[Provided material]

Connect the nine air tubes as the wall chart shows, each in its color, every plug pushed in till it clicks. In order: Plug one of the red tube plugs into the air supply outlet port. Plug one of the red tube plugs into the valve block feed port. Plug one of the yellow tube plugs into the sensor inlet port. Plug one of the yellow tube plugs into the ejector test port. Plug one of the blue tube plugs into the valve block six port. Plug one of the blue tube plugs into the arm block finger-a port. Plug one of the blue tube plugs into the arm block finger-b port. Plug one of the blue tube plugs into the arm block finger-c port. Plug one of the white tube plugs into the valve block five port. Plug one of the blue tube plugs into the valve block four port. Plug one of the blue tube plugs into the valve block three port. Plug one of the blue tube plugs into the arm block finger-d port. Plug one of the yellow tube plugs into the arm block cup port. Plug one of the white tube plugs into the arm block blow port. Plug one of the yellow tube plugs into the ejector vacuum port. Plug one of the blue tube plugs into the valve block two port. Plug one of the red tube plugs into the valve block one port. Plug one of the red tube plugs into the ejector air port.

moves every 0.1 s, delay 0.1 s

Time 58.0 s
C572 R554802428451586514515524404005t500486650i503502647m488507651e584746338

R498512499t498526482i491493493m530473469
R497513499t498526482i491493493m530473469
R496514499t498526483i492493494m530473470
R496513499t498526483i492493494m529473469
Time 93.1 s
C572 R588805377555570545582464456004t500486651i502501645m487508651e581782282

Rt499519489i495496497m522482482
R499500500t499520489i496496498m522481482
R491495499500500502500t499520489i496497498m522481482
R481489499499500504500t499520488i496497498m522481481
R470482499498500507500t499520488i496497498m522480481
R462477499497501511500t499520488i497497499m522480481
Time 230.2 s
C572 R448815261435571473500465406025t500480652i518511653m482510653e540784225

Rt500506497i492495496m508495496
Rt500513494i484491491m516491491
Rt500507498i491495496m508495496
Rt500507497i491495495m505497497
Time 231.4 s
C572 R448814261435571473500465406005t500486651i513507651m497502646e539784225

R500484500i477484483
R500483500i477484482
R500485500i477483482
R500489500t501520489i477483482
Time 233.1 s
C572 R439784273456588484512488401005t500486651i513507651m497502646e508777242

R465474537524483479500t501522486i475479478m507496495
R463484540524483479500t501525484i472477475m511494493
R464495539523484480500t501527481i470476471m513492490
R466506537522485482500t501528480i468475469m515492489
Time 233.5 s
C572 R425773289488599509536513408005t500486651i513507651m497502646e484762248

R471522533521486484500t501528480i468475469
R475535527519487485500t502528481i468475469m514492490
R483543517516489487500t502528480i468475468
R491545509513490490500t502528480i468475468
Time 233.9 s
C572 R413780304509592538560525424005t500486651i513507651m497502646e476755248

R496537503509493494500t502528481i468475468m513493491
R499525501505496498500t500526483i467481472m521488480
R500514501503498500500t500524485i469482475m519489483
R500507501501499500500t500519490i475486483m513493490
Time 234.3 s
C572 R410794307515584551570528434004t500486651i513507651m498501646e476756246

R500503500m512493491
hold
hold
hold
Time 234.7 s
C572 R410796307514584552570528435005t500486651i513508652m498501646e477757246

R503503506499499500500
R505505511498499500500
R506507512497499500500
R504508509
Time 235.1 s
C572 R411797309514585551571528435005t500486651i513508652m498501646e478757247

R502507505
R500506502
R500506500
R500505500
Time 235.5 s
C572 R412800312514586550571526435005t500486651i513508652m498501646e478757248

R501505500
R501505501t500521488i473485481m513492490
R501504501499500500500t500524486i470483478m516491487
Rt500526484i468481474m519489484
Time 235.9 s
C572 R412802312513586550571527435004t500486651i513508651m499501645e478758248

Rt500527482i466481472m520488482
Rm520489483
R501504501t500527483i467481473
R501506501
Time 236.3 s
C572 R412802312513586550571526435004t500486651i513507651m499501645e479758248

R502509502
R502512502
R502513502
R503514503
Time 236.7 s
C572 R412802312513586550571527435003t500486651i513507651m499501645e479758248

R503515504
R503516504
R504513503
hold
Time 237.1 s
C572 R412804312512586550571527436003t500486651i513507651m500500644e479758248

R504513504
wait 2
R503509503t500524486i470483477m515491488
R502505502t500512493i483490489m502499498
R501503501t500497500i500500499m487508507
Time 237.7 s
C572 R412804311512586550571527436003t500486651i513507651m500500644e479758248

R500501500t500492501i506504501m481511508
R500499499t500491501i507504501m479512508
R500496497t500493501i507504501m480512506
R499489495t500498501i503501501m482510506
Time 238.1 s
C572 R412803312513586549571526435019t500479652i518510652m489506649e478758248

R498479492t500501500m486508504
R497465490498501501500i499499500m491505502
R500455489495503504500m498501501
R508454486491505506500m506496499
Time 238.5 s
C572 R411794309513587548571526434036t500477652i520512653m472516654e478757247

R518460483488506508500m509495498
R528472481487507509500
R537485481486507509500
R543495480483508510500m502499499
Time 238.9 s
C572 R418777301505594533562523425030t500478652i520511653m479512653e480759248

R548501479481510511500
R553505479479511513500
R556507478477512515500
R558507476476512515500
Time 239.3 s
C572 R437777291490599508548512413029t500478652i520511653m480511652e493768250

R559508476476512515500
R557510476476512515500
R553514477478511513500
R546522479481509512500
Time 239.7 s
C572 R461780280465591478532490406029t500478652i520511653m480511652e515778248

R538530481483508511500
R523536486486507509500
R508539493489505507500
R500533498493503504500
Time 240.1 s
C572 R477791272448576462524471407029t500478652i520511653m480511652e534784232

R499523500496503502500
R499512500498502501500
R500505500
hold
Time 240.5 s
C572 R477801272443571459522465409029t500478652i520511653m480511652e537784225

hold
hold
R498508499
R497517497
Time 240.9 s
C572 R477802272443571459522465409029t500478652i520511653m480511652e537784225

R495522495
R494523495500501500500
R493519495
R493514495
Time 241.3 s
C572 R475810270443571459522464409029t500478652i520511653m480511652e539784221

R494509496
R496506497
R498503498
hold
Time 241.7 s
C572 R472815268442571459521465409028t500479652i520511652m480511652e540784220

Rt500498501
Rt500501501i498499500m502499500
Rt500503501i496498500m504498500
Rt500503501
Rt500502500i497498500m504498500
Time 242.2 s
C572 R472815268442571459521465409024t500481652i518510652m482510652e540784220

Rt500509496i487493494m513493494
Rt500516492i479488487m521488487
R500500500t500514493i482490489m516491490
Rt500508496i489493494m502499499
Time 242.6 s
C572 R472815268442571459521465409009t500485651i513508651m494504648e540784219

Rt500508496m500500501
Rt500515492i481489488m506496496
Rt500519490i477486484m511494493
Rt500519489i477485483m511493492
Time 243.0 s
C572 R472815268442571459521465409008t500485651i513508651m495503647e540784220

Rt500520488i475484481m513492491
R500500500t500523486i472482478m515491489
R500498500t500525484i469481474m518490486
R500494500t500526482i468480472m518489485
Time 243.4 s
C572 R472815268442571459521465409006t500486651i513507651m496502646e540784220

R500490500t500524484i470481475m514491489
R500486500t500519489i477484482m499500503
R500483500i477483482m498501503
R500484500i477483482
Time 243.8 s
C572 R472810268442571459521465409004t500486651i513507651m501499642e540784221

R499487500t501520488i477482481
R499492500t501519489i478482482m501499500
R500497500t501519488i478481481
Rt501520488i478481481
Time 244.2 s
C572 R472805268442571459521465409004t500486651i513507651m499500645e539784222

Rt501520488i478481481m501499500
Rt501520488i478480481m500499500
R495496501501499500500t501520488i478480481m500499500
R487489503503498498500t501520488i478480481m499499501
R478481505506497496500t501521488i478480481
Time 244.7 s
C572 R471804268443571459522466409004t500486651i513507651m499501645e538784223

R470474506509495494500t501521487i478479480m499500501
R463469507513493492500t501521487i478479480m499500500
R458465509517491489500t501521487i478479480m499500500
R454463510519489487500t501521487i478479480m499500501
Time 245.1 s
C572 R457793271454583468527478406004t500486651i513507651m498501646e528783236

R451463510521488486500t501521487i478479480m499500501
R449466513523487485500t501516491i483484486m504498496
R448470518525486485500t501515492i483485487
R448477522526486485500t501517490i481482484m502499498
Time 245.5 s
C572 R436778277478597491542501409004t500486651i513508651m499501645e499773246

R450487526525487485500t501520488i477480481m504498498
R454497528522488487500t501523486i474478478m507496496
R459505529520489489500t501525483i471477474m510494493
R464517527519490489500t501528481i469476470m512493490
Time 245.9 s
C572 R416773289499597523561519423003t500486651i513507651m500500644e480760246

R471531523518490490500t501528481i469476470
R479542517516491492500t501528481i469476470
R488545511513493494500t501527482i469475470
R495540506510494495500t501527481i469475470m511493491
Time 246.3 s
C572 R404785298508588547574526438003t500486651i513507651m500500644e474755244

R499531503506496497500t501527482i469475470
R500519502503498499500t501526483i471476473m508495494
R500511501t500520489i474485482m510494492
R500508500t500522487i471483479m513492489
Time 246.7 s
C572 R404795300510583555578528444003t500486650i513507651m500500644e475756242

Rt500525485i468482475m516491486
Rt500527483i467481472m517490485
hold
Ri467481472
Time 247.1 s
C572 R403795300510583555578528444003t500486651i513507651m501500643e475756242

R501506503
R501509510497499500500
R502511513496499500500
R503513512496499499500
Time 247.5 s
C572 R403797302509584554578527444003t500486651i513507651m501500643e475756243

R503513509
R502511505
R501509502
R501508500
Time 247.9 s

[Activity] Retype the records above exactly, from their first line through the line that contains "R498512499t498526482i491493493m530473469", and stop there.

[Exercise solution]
Connect the nine air tubes as the wall chart shows, each in its color, every plug pushed in till it clicks. In order: Plug one of the red tube plugs into the air supply outlet port. Plug one of the red tube plugs into the valve block feed port. Plug one of the yellow tube plugs into the sensor inlet port. Plug one of the yellow tube plugs into the ejector test port. Plug one of the blue tube plugs into the valve block six port. Plug one of the blue tube plugs into the arm block finger-a port. Plug one of the blue tube plugs into the arm block finger-b port. Plug one of the blue tube plugs into the arm block finger-c port. Plug one of the white tube plugs into the valve block five port. Plug one of the blue tube plugs into the valve block four port. Plug one of the blue tube plugs into the valve block three port. Plug one of the blue tube plugs into the arm block finger-d port. Plug one of the yellow tube plugs into the arm block cup port. Plug one of the white tube plugs into the arm block blow port. Plug one of the yellow tube plugs into the ejector vacuum port. Plug one of the blue tube plugs into the valve block two port. Plug one of the red tube plugs into the valve block one port. Plug one of the red tube plugs into the ejector air port.

moves every 0.1 s, delay 0.1 s

Time 58.0 s
C572 R554802428451586514515524404005t500486650i503502647m488507651e584746338

R498512499t498526482i491493493m530473469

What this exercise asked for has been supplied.